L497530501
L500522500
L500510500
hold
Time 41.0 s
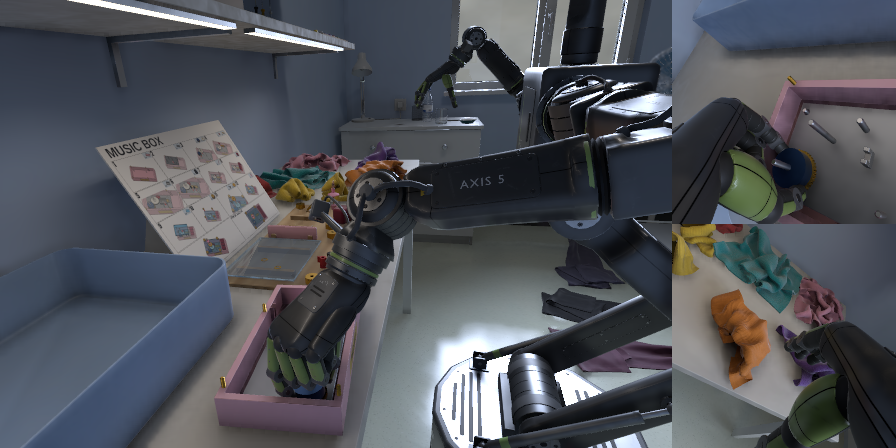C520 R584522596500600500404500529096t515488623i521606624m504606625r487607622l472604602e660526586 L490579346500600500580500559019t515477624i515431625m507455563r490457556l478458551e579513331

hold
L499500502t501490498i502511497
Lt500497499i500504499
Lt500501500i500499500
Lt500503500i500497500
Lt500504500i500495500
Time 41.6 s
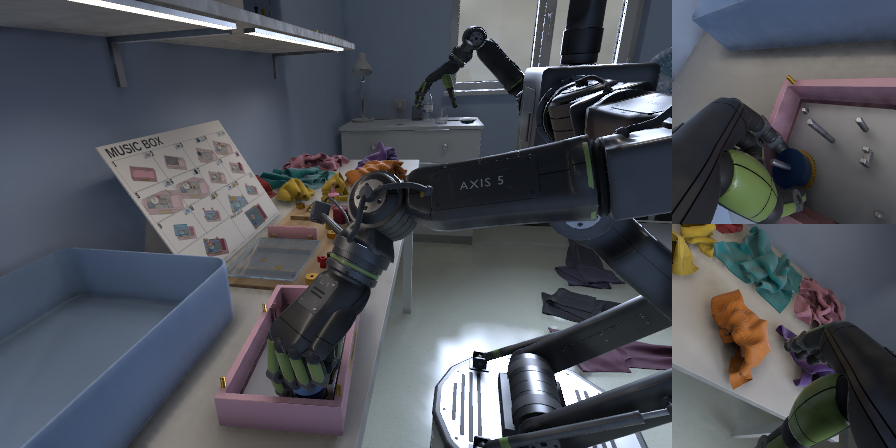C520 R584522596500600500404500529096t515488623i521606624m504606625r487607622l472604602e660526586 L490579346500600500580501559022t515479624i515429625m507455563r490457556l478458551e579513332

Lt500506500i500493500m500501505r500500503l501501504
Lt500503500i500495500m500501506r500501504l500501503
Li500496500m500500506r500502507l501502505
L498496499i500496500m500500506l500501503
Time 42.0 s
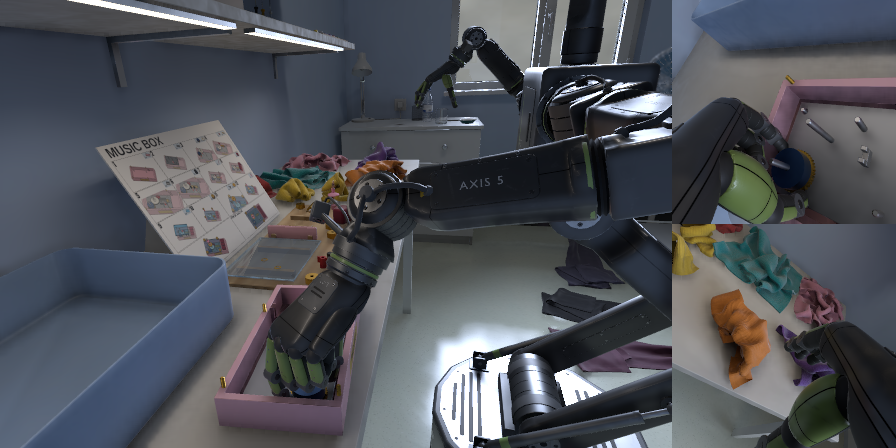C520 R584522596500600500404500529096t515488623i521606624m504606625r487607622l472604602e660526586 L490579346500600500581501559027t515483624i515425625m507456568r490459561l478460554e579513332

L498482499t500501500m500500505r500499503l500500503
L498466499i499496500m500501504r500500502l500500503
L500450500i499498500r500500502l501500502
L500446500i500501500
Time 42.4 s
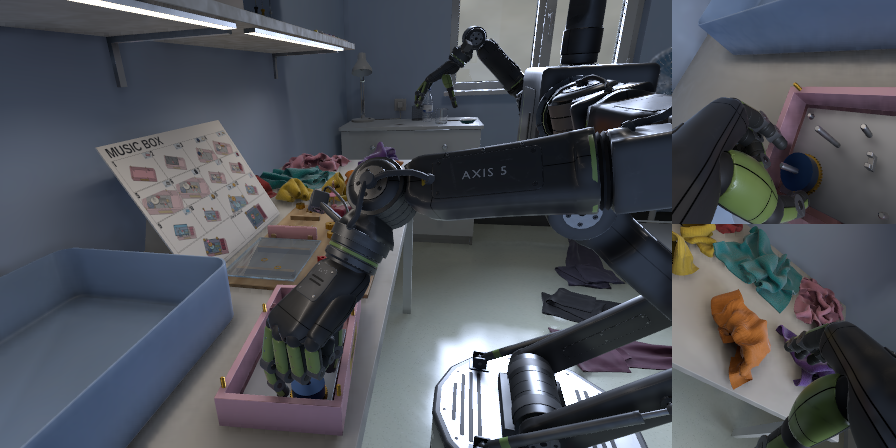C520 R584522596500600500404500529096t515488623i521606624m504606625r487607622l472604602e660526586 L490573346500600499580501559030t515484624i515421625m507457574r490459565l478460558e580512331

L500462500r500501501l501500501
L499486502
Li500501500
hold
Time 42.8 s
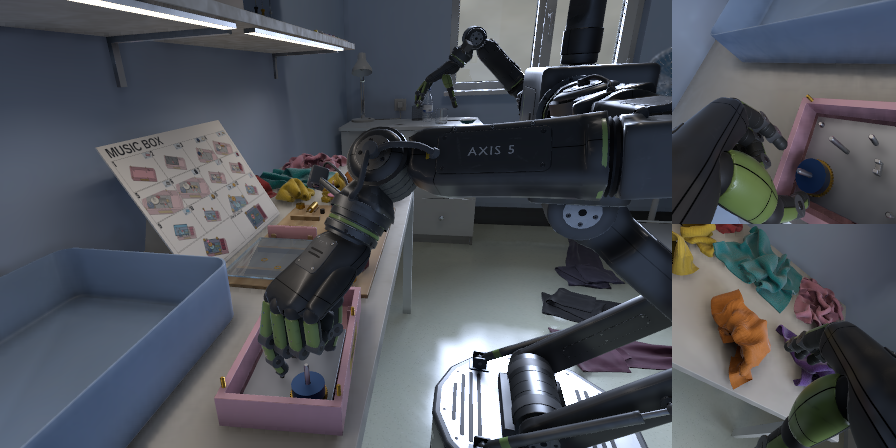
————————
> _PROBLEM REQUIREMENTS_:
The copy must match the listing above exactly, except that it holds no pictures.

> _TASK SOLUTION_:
L497530501
L500522500
L500510500
hold
Time 41.0 s
C520 R584522596500600500404500529096t515488623i521606624m504606625r487607622l472604602e660526586 L490579346500600500580500559019t515477624i515431625m507455563r490457556l478458551e579513331

hold
L499500502t501490498i502511497
Lt500497499i500504499
Lt500501500i500499500
Lt500503500i500497500
Lt500504500i500495500
Time 41.6 s
C520 R584522596500600500404500529096t515488623i521606624m504606625r487607622l472604602e660526586 L490579346500600500580501559022t515479624i515429625m507455563r490457556l478458551e579513332

Lt500506500i500493500m500501505r500500503l501501504
Lt500503500i500495500m500501506r500501504l500501503
Li500496500m500500506r500502507l501502505
L498496499i500496500m500500506l500501503
Time 42.0 s
C520 R584522596500600500404500529096t515488623i521606624m504606625r487607622l472604602e660526586 L490579346500600500581501559027t515483624i515425625m507456568r490459561l478460554e579513332

L498482499t500501500m500500505r500499503l500500503
L498466499i499496500m500501504r500500502l500500503
L500450500i499498500r500500502l501500502
L500446500i500501500
Time 42.4 s
C520 R584522596500600500404500529096t515488623i521606624m504606625r487607622l472604602e660526586 L490573346500600499580501559030t515484624i515421625m507457574r490459565l478460558e580512331

L500462500r500501501l501500501
L499486502
Li500501500
hold
Time 42.8 s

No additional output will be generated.